Track 7: New Lassa Fever Therapy
The deadly Lassa virus is indigenous to West Africa and is mostly spread by rodents. Lassa fever is brought on by the virus; it affects up to 300,000 people a year and often begins with flu-like symptoms before progressing to more serious sickness, death, and long-lasting effects including deafness. The Lassa virus is particularly harmful to expectant mothers since approximately 90% of infections during pregnancy result in death. Glycoproteins are used by Lassa to enter host cells and start an infection. The glycoprotein structure of Hastie provided virologists with an understanding of their opponents. The scientists uncovered precisely how the three antibodies in Arevirumab-3 neutralize the Lassa virus based on the high-resolution structures and several functional experiments.
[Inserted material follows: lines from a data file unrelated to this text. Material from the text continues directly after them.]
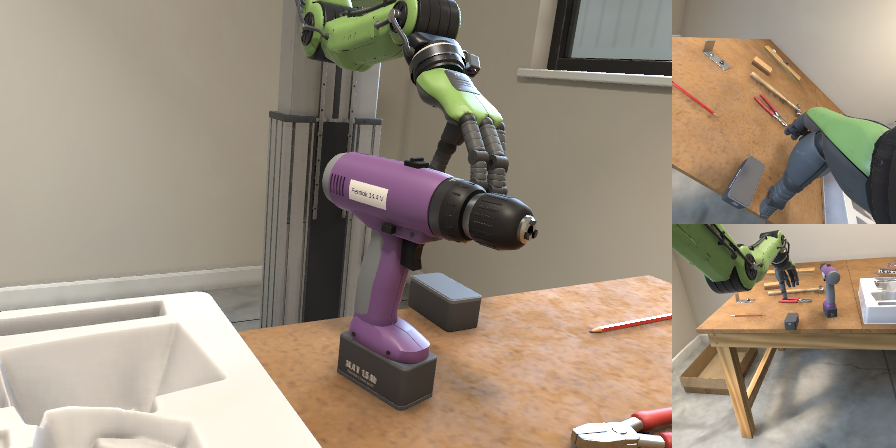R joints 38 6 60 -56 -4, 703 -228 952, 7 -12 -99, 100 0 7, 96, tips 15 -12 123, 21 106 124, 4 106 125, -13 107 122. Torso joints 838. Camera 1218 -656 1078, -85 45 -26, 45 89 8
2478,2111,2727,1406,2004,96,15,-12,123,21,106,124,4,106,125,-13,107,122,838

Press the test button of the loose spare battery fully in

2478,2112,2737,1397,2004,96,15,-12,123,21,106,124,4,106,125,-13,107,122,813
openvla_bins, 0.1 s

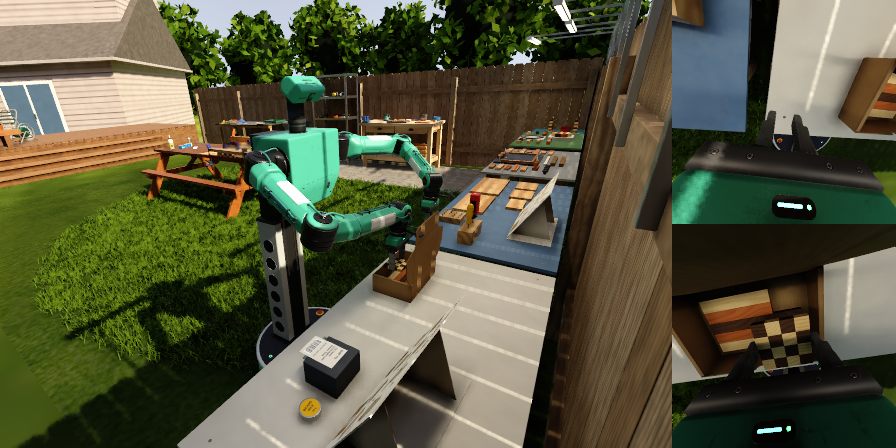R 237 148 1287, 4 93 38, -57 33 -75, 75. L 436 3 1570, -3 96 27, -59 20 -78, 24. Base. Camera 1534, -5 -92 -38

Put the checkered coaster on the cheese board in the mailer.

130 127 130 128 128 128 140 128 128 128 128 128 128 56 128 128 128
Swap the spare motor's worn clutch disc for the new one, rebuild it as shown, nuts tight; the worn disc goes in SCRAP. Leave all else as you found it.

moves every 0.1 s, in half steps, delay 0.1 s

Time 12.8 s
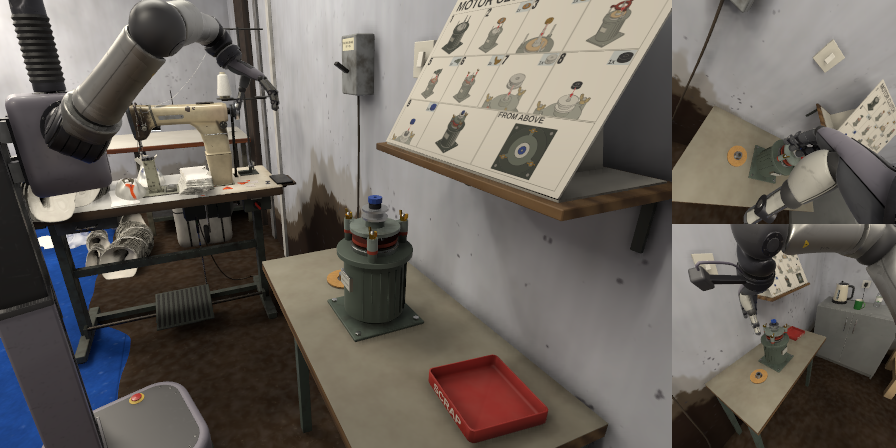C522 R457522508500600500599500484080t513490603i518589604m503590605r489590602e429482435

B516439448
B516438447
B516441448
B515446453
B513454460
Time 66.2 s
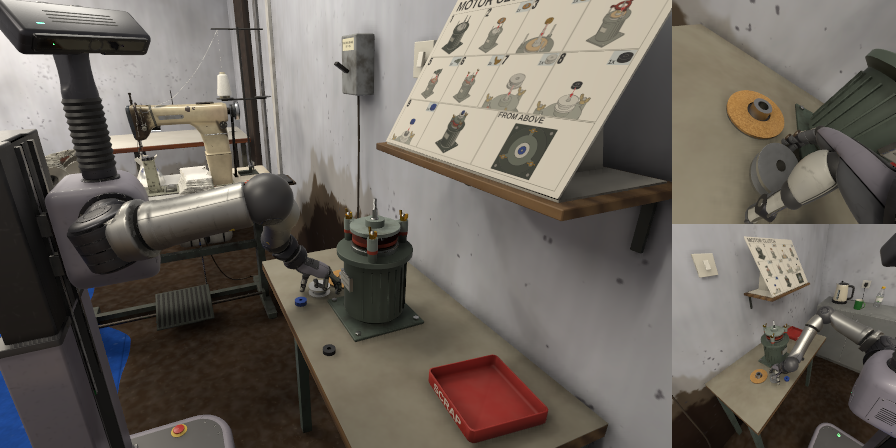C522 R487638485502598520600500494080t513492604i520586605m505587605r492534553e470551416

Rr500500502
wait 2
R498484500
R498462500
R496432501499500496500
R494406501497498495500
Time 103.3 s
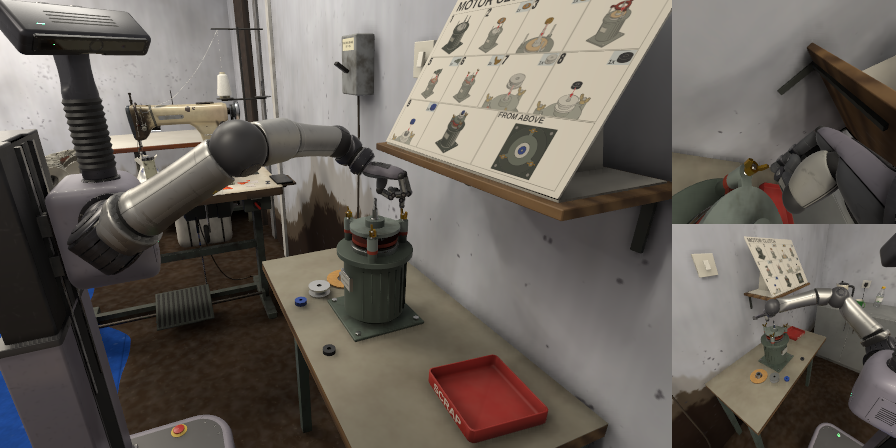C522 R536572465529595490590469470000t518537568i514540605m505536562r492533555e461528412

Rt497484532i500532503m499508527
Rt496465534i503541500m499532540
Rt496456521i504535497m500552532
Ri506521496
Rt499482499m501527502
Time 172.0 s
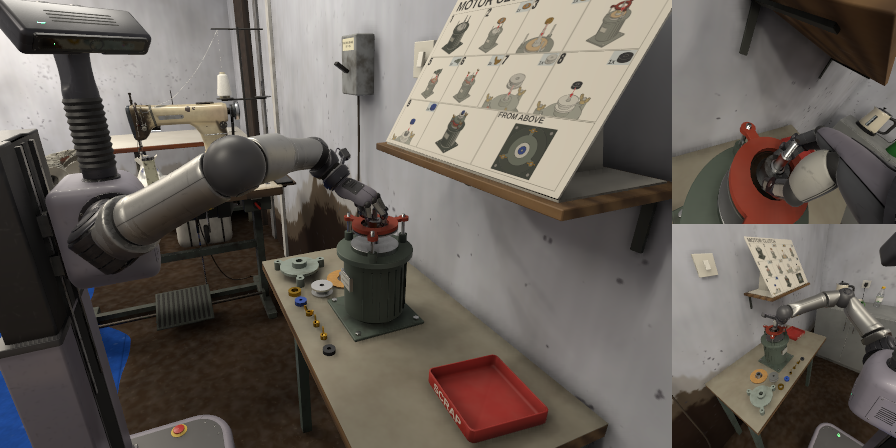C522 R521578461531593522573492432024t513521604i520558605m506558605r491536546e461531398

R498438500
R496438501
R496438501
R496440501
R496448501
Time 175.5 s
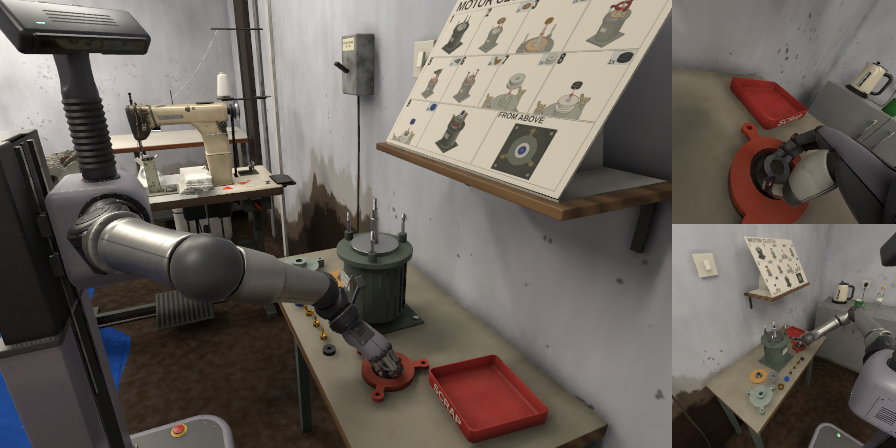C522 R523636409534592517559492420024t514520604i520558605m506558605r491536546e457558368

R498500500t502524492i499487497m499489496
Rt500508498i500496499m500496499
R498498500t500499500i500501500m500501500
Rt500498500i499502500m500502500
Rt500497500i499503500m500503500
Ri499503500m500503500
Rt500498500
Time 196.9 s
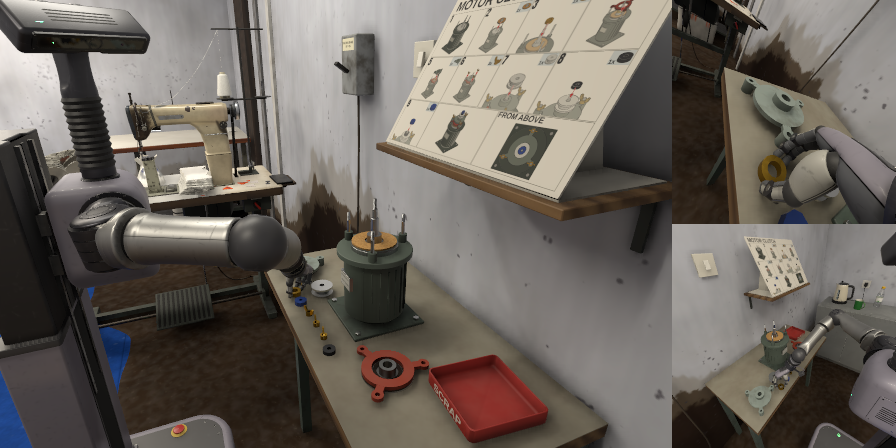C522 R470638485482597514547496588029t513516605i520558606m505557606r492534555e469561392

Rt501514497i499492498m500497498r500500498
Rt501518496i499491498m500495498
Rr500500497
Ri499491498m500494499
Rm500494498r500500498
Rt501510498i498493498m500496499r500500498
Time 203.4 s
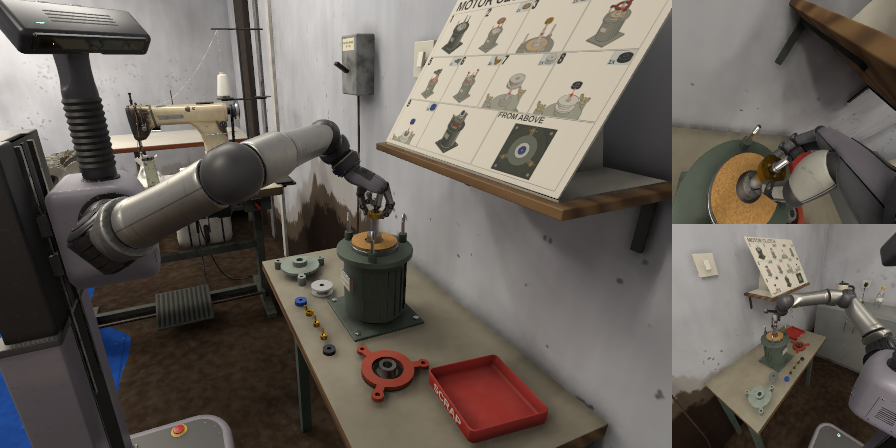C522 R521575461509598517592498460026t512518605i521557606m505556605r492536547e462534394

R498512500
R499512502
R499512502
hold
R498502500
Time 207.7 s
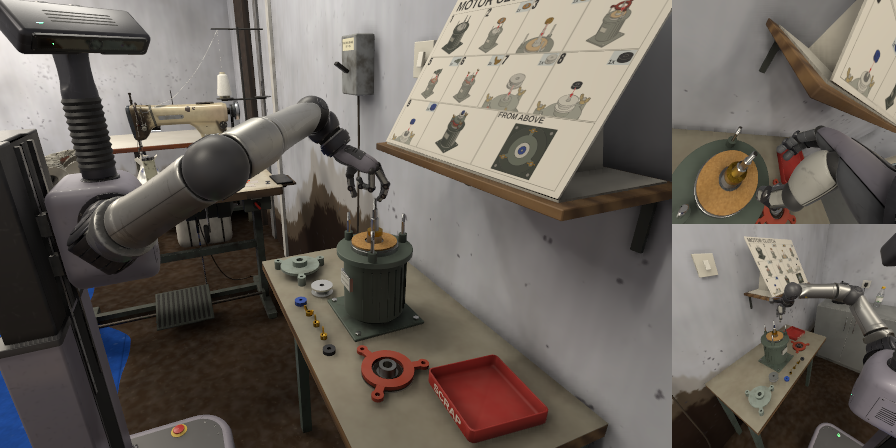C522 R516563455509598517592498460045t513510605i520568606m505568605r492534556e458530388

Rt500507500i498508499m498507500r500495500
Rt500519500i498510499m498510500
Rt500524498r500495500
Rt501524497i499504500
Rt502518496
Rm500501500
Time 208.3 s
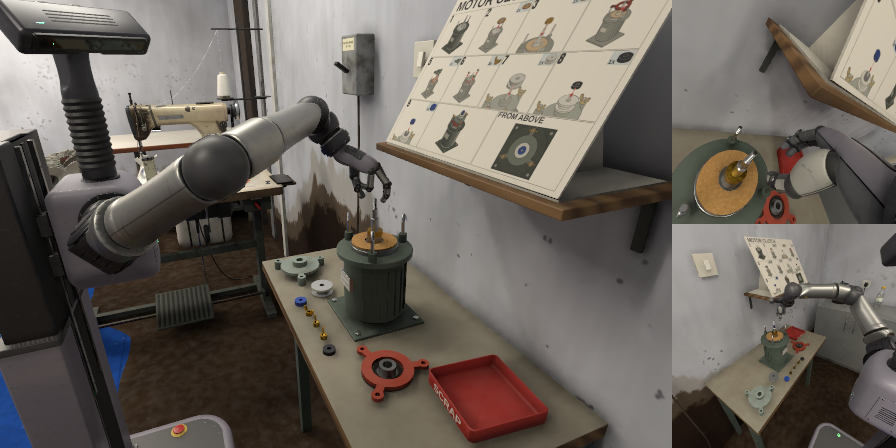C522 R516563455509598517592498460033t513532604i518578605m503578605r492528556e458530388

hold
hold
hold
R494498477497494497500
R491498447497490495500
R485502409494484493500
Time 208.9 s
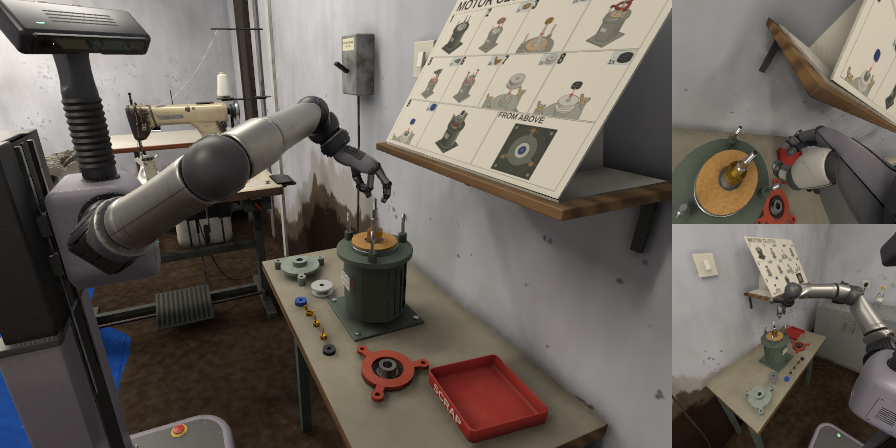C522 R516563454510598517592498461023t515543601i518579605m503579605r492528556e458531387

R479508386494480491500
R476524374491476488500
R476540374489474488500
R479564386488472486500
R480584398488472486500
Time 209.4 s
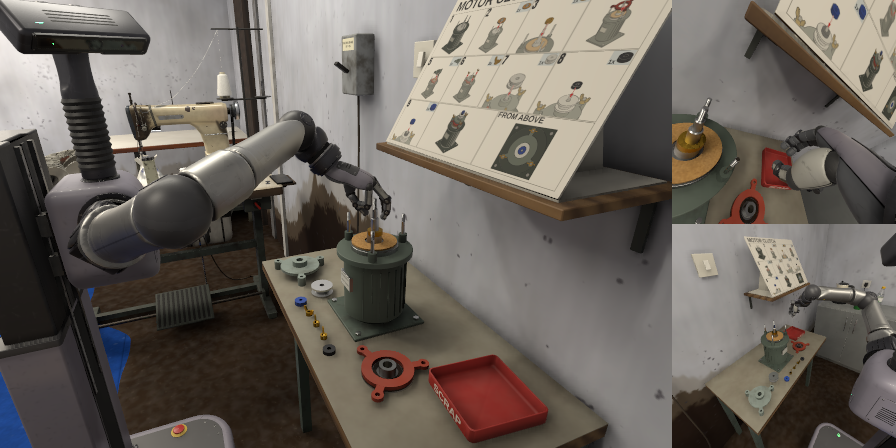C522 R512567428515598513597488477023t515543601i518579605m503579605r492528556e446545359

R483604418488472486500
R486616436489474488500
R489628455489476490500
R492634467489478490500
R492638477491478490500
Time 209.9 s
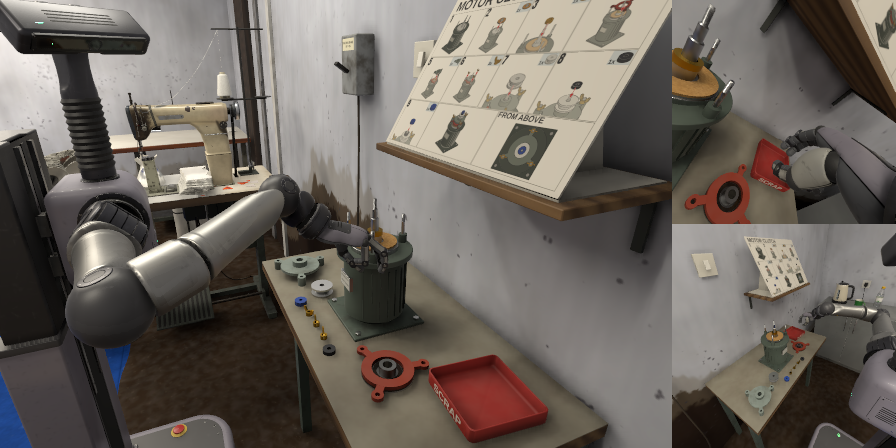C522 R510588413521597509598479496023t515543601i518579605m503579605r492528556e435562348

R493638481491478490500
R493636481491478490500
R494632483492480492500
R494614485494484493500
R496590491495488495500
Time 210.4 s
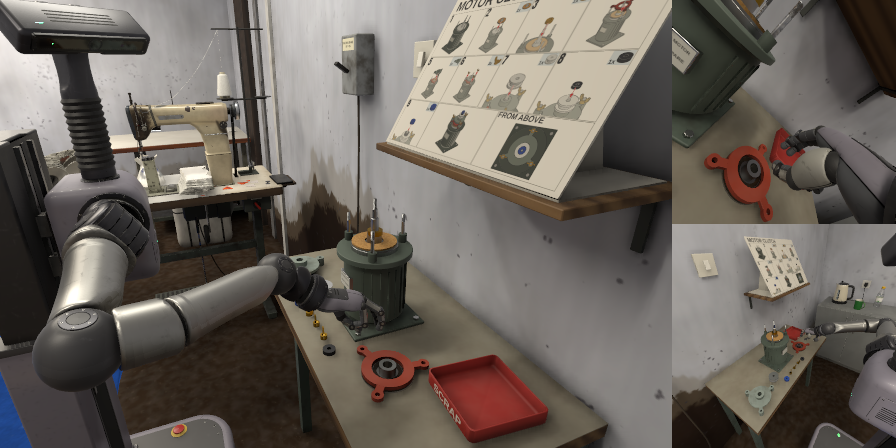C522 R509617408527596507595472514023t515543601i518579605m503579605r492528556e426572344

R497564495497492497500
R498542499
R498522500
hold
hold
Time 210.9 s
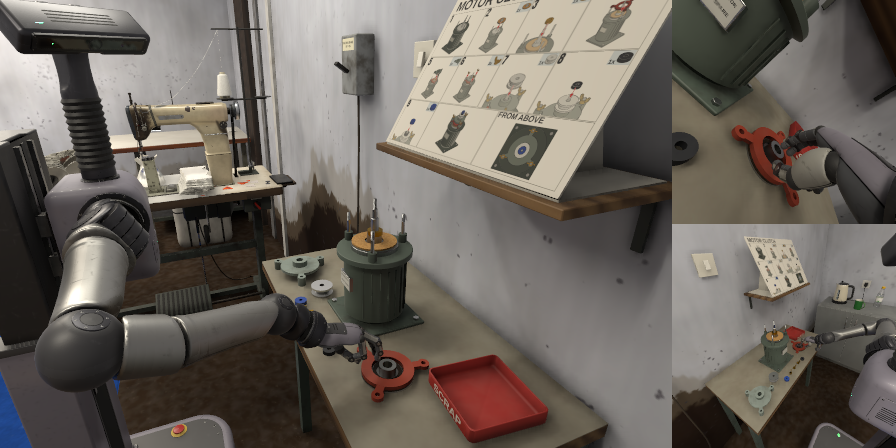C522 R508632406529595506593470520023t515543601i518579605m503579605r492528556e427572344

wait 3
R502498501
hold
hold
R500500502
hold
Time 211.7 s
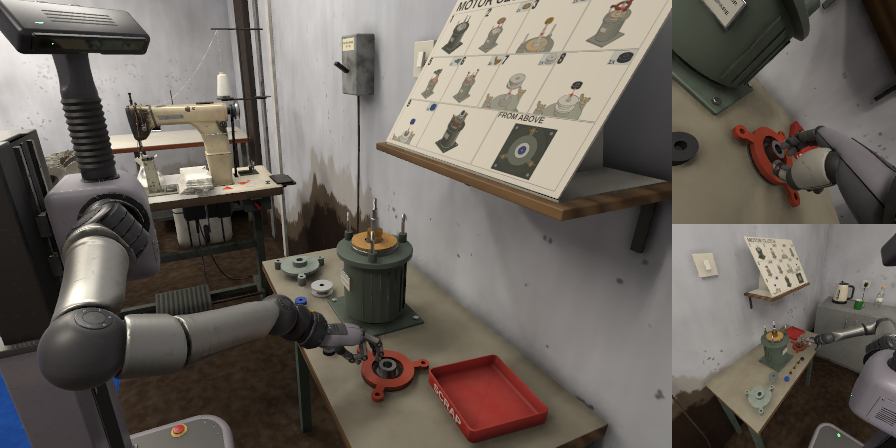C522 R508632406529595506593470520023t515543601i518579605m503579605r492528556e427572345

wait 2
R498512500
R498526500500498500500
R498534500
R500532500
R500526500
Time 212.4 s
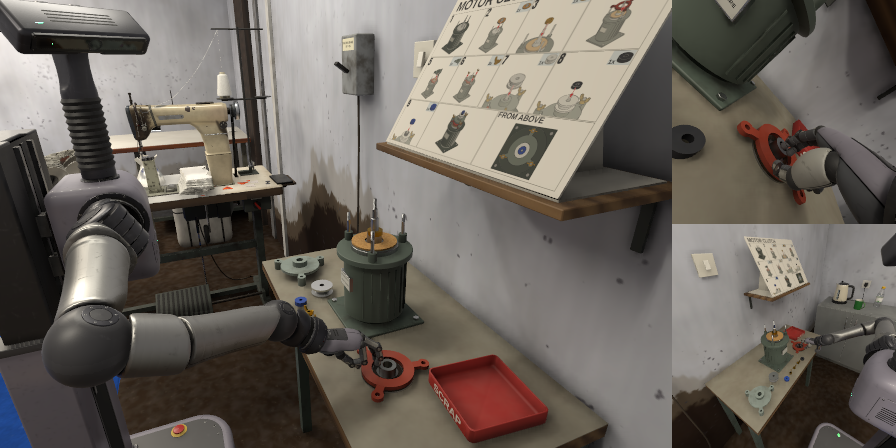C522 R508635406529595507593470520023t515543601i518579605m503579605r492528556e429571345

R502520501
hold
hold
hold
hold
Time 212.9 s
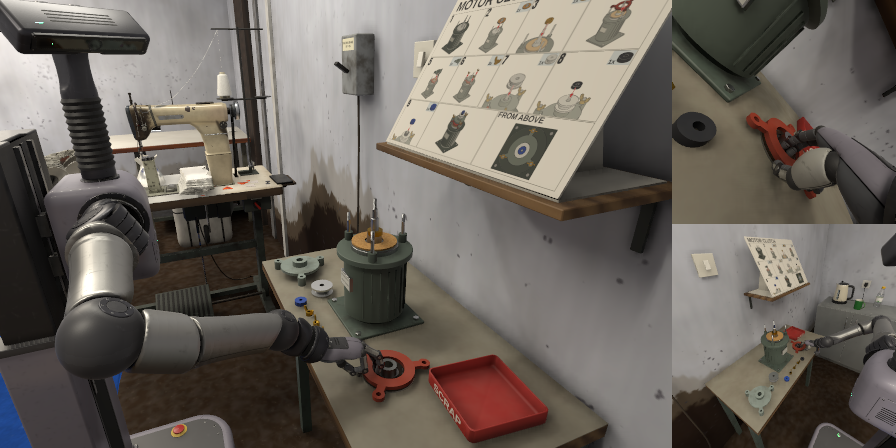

The area of the glycoprotein is where three molecules (called protomers) come together to form a "trimer," a kind of twisted trefoil, as Hastie describes it. Lassa would normally use this region of the glycoprotein to bind with receptors on host cells, but the latest structure shows how a single 8.9F jumps in and binds to all three protomers simultaneously to block infection. Meanwhile, the neutralizing antibody called 12.1F binds to just one protomer in the three-sided trimer. 12.1F would be abundant in any therapeutic. Each 12.1F antibody can attach to a protomer and move as a trio to help neutralize the virus. The Lassa virus is the target of copies of antibody 37.2D that attach in a way that binds neighboring protomers together. Since the Lassa virus needs to open up its trimer to infect host cells, this antibody activity is a major challenge for the virus. Its entrance mechanism is locked up and impossible to operate with 37.2D on the scene.